DESCRIPTION OF THE PREFERRED EMBODIMENT
One embodiment of the present invention will be described with reference to the accompanying drawings. In the embodiment, the invention is applied to a full automatic washing machine. Referring to FIG. 1, a control circuit 1 is composed of a microcomputer storing therein an operation program for controlling the whole operation of the washing machine. The control circuit 1 is supplied with signals from a lid switch 2, a water level sensor 3, switches 14 to 24 which will be described later, and a power supply voltage detecting circuit 4, respectively. Based on these input signals, the control circuit 1 controls a washing machine motor 5, a water supply valve 6, a drain valve 7 and an automatic power-off circuit 8 through a drive circuit 9 in accordance with the operation program. Furthermore, the control circuit 1 is capable of writing data into and reading data out of a non-volatile memory 12 such as an electrically erasable/programmable read only memory (EEPROM). Consequently, the control circuit 1 serves as memory control means, data originating means, writing means, readout means, display control means, as will be described in detail later.
The construction of the washing machine will be briefly described. The full automatic washing machine comprises an outer casing and a water-receiving tub mounted rockably on a suspension mechanism in the outer casing. A rotatable tub serving as a wash tub and a dehydration tub is rotatably mounted in the water-receiving tub. An agitator is rotatably mounted on the bottom of the rotatable tub. The above-mentioned washing machine motor 5 and a drive mechanism are provided on the outer bottom of the rotatable tub. The drive mechanism includes a belt transmission mechanism, a clutch mechanism, reduction gears, and a braking device. Rotational force of the motor 5 is transmitted by the drive mechanism to the agitator in each of wash and rinse operations. The rotational force of the motor 5 is transmitted both to the rotatable tub and to the agitator in a dehydrating operation so that they are rotated at a high speed.
A top cover is mounted on the top of the outer casing. An operation panel 13 is provided in the front of the top cover, as shown in FIG. 2. As shown, the operation panel 13 includes a start switch an operation course selecting switch 15, a water-supply and rinse mode setting switch 16, a wash period setting switch 17, a rinse time setting switch 18, a dehydrating period setting switch 19, a manually water-level setting switch 20, and switches 21-24. That start switch serves both to start the operation of the washing machine and to interrupt the operation, while switches 21-24 a current time and a reserved period or time. The operation panel 13 further includes a display 11 having four-digit seven-segment numeric display elements 11a to 11d and a colon display element 11e. The display 11 is thus capable of displaying four digits. The display 11 usually displays the current time, the reserved period or time, or a remaining operation period. A plurality of light-emitting diodes are provided on the operation panel 13 for indicating the set operation course, the set water level and the like. These light-emitting diodes are also controlled by the control circuit 1.
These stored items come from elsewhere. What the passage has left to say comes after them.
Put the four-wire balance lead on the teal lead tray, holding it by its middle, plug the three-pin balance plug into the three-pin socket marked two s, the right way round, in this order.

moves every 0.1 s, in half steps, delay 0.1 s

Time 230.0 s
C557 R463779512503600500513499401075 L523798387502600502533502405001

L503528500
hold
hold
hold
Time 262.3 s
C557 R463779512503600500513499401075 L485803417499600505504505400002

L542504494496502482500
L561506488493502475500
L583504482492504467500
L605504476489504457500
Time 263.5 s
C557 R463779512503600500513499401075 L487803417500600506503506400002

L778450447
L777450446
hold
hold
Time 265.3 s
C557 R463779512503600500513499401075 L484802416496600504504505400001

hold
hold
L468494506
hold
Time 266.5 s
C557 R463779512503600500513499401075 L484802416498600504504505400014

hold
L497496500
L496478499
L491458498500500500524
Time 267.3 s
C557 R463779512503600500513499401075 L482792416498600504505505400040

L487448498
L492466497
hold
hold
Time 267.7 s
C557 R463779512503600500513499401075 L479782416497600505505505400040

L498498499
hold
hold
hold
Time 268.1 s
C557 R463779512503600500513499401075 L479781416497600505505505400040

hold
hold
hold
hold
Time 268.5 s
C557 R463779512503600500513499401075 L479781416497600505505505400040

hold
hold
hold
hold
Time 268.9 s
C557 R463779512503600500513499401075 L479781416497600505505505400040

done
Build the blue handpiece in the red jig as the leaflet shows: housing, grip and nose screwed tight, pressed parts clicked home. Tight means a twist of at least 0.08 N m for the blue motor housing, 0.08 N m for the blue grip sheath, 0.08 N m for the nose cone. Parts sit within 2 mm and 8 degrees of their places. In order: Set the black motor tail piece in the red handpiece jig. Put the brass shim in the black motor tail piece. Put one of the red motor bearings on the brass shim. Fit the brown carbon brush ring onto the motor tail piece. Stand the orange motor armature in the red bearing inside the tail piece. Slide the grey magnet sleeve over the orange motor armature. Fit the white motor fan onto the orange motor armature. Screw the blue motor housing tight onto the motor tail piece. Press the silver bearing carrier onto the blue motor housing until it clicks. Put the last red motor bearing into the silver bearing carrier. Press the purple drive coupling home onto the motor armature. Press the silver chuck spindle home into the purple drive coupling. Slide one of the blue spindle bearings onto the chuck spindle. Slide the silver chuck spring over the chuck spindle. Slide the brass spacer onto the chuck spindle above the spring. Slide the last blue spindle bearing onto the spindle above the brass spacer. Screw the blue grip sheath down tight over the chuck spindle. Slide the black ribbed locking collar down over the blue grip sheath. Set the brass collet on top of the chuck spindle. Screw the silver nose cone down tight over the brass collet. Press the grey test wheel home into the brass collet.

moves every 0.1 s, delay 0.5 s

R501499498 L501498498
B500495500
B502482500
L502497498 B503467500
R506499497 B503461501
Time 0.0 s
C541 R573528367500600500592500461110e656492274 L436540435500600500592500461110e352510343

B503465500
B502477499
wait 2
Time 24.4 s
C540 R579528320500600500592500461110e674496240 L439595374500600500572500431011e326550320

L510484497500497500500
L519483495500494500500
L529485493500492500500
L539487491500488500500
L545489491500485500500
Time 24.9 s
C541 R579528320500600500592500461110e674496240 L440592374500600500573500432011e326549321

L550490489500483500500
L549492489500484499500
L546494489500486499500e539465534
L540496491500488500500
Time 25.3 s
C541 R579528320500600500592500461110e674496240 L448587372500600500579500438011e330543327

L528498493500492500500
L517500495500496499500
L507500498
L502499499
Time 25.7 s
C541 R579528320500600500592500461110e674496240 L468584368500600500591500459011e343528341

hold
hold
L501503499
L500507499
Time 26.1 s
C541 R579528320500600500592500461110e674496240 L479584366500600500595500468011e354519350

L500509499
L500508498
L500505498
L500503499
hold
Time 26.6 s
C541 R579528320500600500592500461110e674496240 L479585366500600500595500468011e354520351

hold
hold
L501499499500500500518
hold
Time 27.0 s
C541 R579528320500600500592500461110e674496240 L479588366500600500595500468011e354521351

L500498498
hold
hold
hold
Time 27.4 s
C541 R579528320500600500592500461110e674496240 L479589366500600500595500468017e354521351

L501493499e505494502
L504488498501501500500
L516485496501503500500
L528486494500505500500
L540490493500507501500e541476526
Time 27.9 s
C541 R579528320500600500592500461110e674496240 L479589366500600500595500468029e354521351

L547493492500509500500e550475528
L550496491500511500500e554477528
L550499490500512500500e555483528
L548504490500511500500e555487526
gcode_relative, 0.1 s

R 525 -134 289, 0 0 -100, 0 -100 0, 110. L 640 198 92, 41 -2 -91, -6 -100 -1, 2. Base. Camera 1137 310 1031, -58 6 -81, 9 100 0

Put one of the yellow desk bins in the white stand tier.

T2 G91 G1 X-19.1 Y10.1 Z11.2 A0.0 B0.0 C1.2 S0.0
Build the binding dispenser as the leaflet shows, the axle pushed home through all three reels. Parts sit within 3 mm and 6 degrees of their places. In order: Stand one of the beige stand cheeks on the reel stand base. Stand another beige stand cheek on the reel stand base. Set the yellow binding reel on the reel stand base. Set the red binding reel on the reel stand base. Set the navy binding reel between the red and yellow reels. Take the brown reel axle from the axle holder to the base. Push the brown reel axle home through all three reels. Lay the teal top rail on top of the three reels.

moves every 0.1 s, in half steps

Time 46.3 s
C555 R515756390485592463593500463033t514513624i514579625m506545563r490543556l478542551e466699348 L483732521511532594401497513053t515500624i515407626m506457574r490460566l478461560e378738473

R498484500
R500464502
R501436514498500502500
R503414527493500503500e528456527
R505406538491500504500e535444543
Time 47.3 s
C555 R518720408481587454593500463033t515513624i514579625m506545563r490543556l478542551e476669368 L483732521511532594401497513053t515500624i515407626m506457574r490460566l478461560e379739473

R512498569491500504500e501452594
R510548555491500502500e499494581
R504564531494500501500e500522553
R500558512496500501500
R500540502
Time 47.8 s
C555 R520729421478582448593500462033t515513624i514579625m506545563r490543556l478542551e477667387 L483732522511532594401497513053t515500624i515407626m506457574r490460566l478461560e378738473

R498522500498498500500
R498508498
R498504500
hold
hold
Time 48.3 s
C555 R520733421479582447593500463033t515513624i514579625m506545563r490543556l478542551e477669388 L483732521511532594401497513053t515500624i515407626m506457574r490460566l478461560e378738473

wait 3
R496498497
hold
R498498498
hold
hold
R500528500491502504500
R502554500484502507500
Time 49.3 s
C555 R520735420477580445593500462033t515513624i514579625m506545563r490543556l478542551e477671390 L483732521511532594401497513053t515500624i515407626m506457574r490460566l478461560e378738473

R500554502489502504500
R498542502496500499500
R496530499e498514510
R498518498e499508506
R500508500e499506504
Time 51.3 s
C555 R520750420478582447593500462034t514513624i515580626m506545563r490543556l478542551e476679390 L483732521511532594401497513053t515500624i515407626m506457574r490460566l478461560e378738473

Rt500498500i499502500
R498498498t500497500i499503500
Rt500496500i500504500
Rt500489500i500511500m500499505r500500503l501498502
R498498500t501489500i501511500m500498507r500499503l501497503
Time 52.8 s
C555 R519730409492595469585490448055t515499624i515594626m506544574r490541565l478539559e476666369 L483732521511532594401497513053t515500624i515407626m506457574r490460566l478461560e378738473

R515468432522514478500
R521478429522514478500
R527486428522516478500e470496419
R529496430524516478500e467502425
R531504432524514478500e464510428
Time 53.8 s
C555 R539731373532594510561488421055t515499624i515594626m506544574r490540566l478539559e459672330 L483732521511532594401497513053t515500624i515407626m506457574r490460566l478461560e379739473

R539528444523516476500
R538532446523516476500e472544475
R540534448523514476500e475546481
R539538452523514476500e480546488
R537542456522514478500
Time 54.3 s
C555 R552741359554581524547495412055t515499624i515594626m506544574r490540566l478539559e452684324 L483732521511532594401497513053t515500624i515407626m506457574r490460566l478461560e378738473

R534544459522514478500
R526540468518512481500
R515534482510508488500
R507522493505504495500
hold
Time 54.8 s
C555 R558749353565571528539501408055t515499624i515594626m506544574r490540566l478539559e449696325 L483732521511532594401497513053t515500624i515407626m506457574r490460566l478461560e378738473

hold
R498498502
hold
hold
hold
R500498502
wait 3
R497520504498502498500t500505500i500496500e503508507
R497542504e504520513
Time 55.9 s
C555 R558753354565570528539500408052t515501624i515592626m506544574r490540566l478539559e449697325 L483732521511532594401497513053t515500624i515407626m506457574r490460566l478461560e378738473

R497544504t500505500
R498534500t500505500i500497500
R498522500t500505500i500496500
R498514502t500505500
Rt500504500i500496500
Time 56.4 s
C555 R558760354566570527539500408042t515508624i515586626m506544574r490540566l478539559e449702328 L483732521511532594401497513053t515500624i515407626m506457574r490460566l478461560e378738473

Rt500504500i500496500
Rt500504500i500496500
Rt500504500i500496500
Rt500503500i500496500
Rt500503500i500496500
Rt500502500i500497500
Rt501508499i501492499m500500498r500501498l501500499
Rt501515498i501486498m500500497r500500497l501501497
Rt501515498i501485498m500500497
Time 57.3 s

The operation of the washing machine will be described hereinafter. When the user operates the switches 15 to 20 on the operation panel 13, the control circuit 1 sets the washing operation course on the basis of the signals from the operated switches 15-20. Subsequently, when the user operates the start switch 14, the control circuit 1 starts and controls the washing operation in accordance with the set operation course. During the washing operation, the control circuit 1 converts data relating to the washing operation into data codes or memory data 31 as shown in FIG. 10. The memory data 31 is then written into the non-volatile memory 12 in a manner as will be described later.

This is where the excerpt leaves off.